From DES Action VOICE newsletter, Issue 104 – Spring 2005

Over the years one of the most perplexing concerns expressed in the DES community has been whether DES exposure affected the neurological system and sexual differentiation. Our readers are aware of physical changes, such as the T-shaped uterus, the higher risk for breast cancer in mothers and daughters, and the risk for clear cell cancer in daughters. Experiments with mice show effects on the reproductive system that also appear in DES Daughters. However, reports on possible neurological effects on humans have not come from experiments but involve analyses of existing factors.

Here, some of the difficulties in getting a valid study are caused by a wide spread in the DES dosages mothers got, in the time in pregnancy when they got it, and for how long they took it. Some mothers began in the classic Smith & Smith regimen of four pills a day, increasing every two weeks until at the end – the 37th week – they were taking 125 mg. per day. This meant the DES-exposed daughter or son had DES during the critical developmental stages of his or her fetus.
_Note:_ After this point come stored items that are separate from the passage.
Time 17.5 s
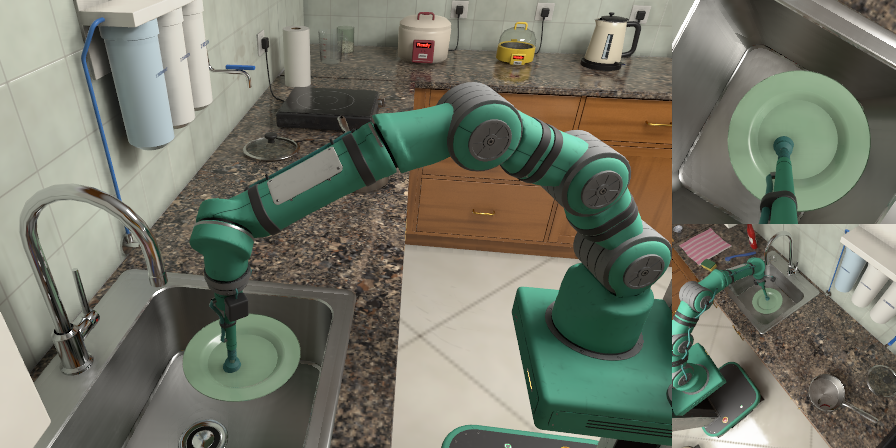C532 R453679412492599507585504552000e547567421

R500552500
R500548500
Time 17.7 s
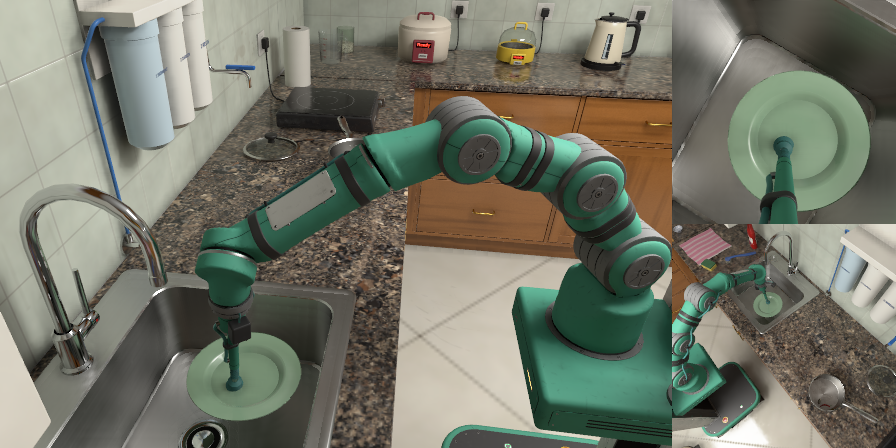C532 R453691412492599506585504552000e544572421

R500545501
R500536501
Other mothers had DES only in the last months, after most development had occurred and fetal life was concentrated on growth.
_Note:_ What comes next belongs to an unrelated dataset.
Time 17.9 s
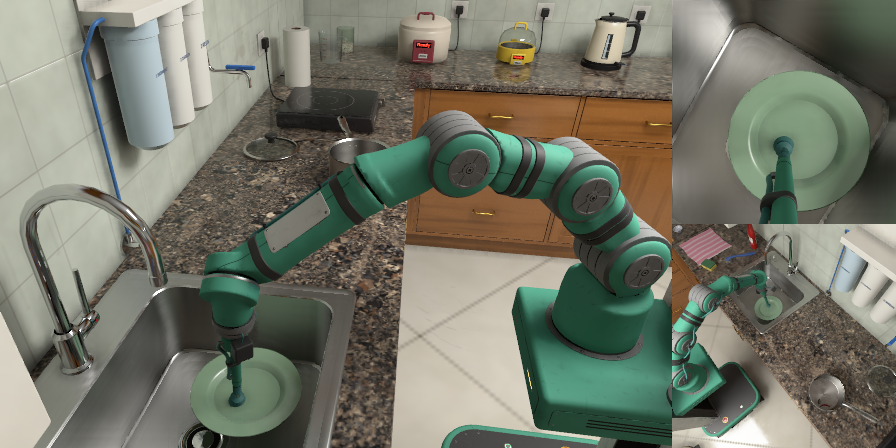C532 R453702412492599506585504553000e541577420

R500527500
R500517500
One 1983 research paper by Vessey, et al stated that, “sex hormones are, however, known to have effects on the organization of the brain in experimental animals with consequential behavioural effects.” Another, often cited, 1982 study by Melissa Hines, et al reported that female rats exposed to DES had altered features of childhood social play and “increased masculine mounting behavior,” while other researchers (Monroe and Silva) noted that same year a decrease in mounting behavior in adult male rats who had been exposed to DES.
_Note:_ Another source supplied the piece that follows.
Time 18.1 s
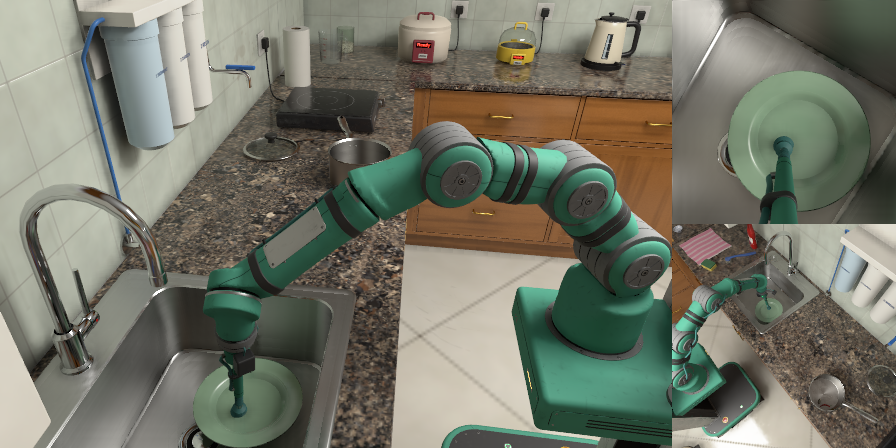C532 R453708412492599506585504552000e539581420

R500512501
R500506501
Thus, it is apparent that DES did reach the fetal brain in these animals. In an ordinary human pregnancy, the mother’s estrogen does not reach the fetal brain. We do not know if DES did reach the brain and, if it did, whether it could influence brain development. There may be protective factors in humans so that DES would not have the same effects as it has shown in lower mammals. We have seen reports on animal models that similar environmental estrogens can significantly alter the normal biological process of sex and gender differentiation in the brain. Perhaps DES also has had these effects in humans.Yet Theo Colborn and her collaborators, in Our Stolen Future, write that

“Reports linking wildlife contamination with such unexpected behaviors as females sharing nests and feminized males inevitably raise questions about human parenting and sexual choice. Could hormone disruption alter these human attributes? The science on this is slender indeed. While emerging evidence suggests that variations in sexual preference may stem from differences in biology, scientists have only a dim understanding of the factors involved…”

Our readers may recall in our Spring 2003 issue #96 we summarized an article from the Journal of Epidemiology on psychosexual characteristics of DES Daughters and Sons. The data came from the survey of the ongoing study group followed now at the National Cancer Institute for nearly 30 years. Questionnaires were analyzed from 3,946 DES Daughters and 1,761 unexposed women and from 1,343 Sons and 1,356 unexposed men. Results showed that 95% of the subjects, male and female, whether exposed or not, reported exclusively heterosexual partners. One percent of all respondents, exposed or not, reported “mostly same sex.” On possible psychological effects, where questions were only asked of the women, 16% of the DES Daughters and 17% of non-exposed women reported diagnosis and treatment for mental illness – with depression accounting for 78% of the illnesses.

Without a doubt, more research is needed. We conclude with what a scientist once wrote, “Absence of evidence is not evidence of absence.”